A proton moves from south to north with a speed of $2 × 10^7 m s^{-1}$. When a magnetic field is applied from west to east, the proton gets an acceleration of $10^{12} m s^{-2}$. The mass of the proton is $1.6 × 10^{-27} kg$. The value of the magnetic field is

$5 × 10^{-4} T$

The correct answer is Option (1) → $5 × 10^{-4} T$

Given:

Velocity of proton: $v = 2 \times 10^{7} \, m/s$ (south → north)

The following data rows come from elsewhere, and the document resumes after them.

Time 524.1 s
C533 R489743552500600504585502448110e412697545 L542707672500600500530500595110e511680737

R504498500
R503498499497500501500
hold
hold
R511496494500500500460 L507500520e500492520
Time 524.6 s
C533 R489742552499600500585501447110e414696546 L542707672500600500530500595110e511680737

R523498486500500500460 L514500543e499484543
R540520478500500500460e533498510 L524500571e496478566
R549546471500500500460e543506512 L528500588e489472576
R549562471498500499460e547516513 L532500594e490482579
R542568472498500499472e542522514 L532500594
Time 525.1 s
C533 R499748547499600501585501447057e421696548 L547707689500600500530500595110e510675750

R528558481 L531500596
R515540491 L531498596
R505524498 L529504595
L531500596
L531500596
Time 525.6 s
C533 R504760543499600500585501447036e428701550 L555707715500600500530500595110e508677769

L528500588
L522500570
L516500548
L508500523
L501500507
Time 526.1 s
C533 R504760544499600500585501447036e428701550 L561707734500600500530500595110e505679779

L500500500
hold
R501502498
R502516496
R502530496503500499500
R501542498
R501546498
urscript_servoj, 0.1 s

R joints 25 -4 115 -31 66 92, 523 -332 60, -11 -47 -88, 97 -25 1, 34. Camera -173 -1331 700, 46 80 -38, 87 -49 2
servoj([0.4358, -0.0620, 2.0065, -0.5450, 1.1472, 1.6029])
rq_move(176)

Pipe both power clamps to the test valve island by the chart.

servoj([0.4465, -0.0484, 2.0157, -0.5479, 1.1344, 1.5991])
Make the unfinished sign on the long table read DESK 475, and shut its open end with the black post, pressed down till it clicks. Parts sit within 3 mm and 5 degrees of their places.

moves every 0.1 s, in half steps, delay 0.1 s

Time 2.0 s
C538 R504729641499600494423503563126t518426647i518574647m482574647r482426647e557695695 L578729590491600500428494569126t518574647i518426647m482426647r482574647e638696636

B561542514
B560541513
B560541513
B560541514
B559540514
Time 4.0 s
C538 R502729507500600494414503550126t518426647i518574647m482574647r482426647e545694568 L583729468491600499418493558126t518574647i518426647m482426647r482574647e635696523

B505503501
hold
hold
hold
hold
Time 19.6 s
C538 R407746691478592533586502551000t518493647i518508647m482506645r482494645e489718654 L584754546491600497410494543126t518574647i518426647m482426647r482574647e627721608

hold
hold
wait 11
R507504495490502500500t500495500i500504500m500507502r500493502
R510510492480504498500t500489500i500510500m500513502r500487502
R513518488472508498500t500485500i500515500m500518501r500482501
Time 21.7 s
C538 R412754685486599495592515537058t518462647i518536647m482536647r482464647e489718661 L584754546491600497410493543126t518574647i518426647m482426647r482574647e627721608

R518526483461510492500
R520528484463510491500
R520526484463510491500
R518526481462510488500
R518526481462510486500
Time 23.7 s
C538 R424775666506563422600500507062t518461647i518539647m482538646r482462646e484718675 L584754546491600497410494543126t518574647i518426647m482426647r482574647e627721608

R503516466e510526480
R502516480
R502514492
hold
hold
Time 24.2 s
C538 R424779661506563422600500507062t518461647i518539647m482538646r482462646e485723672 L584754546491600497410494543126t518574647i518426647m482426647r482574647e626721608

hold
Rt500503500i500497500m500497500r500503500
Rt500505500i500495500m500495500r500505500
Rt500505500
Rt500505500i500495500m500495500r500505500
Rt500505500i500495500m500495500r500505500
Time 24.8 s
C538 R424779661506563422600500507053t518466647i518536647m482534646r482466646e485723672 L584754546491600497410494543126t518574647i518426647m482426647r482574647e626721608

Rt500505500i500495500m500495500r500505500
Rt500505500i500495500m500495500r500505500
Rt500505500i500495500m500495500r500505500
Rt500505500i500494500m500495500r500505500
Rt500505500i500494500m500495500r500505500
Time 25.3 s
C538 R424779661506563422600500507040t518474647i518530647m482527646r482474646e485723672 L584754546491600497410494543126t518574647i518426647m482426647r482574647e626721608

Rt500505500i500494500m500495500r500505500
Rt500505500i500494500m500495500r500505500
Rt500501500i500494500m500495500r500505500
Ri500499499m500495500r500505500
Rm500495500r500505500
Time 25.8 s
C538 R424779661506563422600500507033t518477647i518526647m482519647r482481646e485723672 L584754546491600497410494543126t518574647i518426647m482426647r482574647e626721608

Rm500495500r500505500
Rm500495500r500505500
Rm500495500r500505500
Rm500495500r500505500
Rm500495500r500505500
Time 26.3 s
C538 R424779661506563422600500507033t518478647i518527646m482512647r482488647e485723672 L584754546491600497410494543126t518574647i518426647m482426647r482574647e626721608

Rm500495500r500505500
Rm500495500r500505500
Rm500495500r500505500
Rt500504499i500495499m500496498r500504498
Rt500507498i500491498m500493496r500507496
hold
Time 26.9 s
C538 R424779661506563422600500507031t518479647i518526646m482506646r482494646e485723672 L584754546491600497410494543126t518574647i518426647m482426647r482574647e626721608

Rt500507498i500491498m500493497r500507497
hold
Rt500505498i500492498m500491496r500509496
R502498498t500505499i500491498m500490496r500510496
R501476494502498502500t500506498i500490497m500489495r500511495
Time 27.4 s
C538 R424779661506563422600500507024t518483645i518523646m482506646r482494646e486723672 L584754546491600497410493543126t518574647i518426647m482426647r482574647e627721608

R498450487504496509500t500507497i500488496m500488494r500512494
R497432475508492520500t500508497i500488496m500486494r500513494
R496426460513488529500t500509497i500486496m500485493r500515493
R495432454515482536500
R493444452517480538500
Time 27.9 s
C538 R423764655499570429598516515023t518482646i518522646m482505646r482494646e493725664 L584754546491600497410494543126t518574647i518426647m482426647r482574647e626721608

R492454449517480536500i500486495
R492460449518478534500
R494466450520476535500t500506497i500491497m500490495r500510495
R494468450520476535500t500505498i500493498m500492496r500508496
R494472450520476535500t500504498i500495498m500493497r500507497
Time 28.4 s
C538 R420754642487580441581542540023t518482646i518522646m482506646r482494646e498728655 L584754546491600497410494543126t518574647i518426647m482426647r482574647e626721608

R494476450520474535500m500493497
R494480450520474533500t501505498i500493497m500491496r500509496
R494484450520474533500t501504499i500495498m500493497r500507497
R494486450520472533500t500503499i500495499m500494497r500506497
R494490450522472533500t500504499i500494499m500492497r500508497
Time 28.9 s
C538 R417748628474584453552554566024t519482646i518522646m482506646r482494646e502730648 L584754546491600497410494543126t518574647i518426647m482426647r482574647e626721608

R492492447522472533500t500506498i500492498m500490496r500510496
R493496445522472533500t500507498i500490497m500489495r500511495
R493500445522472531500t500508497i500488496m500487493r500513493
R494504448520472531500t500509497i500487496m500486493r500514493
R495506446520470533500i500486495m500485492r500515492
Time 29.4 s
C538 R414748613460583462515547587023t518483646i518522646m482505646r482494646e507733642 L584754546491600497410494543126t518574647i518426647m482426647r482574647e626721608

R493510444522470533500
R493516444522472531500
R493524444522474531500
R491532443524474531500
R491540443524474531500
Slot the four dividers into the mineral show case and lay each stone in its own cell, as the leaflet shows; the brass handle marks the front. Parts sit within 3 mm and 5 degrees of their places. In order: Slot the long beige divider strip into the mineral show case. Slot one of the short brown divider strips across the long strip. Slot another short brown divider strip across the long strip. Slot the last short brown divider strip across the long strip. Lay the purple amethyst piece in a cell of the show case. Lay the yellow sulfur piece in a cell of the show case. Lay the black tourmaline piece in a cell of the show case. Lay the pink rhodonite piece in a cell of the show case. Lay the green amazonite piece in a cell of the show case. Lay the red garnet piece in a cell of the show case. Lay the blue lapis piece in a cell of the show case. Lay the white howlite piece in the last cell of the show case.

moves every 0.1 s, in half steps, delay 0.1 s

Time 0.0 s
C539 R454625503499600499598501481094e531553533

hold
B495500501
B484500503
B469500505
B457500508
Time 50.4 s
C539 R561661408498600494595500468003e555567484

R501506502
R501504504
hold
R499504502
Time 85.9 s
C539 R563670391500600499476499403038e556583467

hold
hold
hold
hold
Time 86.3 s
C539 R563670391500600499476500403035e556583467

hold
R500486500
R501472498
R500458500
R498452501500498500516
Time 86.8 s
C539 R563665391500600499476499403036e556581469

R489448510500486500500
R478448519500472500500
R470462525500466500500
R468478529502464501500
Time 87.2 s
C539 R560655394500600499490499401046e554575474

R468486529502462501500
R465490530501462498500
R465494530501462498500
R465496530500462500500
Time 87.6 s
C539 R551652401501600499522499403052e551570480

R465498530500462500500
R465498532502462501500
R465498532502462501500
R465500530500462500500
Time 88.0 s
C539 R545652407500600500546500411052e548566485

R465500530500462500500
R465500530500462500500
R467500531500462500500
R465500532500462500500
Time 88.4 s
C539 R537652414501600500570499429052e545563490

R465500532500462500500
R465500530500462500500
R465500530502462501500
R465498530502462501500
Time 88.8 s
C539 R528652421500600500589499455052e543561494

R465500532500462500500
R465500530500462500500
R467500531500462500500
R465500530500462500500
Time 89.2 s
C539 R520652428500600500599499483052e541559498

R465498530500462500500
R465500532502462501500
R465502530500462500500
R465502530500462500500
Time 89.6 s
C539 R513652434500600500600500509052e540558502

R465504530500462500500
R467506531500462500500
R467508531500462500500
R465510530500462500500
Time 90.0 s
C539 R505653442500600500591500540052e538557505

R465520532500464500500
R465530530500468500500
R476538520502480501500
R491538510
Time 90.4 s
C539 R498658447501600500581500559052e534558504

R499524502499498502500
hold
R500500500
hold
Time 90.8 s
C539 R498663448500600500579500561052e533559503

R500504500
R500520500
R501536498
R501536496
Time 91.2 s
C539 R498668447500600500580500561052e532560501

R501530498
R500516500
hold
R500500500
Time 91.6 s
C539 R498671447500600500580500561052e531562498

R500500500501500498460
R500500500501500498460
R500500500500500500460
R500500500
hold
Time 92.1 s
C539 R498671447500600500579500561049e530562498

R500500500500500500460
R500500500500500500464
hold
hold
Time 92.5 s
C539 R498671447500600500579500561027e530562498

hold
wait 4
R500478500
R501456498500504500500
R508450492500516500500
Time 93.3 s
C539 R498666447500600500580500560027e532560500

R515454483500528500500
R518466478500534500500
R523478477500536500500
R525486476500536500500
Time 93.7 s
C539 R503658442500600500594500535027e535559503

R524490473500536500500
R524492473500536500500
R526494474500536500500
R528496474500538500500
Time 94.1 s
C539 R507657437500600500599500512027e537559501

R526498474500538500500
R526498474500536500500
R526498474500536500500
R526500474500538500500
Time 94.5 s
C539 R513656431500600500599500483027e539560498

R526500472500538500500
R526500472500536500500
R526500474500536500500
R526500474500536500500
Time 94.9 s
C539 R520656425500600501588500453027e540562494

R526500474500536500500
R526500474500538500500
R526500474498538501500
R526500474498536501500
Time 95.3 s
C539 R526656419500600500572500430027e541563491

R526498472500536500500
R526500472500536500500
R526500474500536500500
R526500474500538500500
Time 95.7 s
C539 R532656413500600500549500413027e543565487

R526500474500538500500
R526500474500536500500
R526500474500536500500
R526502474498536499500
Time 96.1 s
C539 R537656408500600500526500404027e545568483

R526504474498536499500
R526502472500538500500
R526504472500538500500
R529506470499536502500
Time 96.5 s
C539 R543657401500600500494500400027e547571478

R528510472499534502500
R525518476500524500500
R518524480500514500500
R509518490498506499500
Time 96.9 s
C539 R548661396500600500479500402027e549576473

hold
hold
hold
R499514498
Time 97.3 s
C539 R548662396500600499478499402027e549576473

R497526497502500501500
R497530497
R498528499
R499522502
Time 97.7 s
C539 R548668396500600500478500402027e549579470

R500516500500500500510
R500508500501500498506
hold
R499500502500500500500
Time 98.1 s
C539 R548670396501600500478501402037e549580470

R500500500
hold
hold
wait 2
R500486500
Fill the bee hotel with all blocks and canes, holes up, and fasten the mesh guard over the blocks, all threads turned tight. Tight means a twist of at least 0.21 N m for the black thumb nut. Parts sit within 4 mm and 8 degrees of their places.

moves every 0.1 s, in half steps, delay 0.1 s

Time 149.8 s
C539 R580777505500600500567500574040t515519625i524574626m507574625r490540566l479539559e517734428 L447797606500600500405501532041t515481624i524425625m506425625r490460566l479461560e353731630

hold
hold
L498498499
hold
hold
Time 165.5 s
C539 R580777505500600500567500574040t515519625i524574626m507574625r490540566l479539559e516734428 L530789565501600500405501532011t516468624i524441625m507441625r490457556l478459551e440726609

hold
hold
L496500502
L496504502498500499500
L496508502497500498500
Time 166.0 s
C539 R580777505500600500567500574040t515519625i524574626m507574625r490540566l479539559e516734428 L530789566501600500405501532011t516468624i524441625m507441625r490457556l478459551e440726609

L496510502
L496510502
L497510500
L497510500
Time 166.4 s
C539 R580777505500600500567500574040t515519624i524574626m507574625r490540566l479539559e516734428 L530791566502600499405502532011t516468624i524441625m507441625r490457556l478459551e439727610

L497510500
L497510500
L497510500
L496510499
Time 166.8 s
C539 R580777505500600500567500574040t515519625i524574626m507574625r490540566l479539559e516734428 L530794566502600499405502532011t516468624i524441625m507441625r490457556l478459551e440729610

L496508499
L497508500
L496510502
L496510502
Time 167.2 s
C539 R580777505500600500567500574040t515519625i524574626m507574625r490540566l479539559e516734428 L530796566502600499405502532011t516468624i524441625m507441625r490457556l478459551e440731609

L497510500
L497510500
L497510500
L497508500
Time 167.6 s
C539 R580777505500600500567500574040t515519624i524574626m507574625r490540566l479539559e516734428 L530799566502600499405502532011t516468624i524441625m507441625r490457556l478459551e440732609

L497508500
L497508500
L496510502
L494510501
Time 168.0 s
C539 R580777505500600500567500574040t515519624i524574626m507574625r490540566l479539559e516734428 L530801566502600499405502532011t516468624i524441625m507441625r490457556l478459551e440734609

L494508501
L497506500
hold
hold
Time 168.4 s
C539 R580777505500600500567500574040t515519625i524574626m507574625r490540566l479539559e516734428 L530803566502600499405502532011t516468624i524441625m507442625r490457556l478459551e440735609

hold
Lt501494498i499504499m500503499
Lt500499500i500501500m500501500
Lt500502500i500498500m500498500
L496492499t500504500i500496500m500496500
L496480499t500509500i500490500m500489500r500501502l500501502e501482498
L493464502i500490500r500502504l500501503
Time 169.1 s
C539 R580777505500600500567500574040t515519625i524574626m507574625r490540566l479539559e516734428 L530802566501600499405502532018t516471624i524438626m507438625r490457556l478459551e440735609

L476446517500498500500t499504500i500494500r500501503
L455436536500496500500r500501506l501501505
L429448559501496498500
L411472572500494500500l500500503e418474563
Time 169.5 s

Magnetic field: west → east

Acceleration: $a = 10^{12} \, m/s^2$

Mass of proton: $m = 1.6 \times 10^{-27} \, kg$

Charge of proton: $q = 1.6 \times 10^{-19} \, C$

Magnetic force: $F = q v B$

Also, $F = ma$

So, $q v B = m a$

$B = \frac{ma}{qv}$

Substitute values:

$B = \frac{(1.6 \times 10^{-27})(10^{12})}{(1.6 \times 10^{-19})(2 \times 10^{7})}$

$B = \frac{1.6 \times 10^{-15}}{3.2 \times 10^{-12}}$

$B = 0.5 \times 10^{-3}$

$B = 5 \times 10^{-4} \, T$

Answer: The magnetic field is $5 \times 10^{-4} \, T$.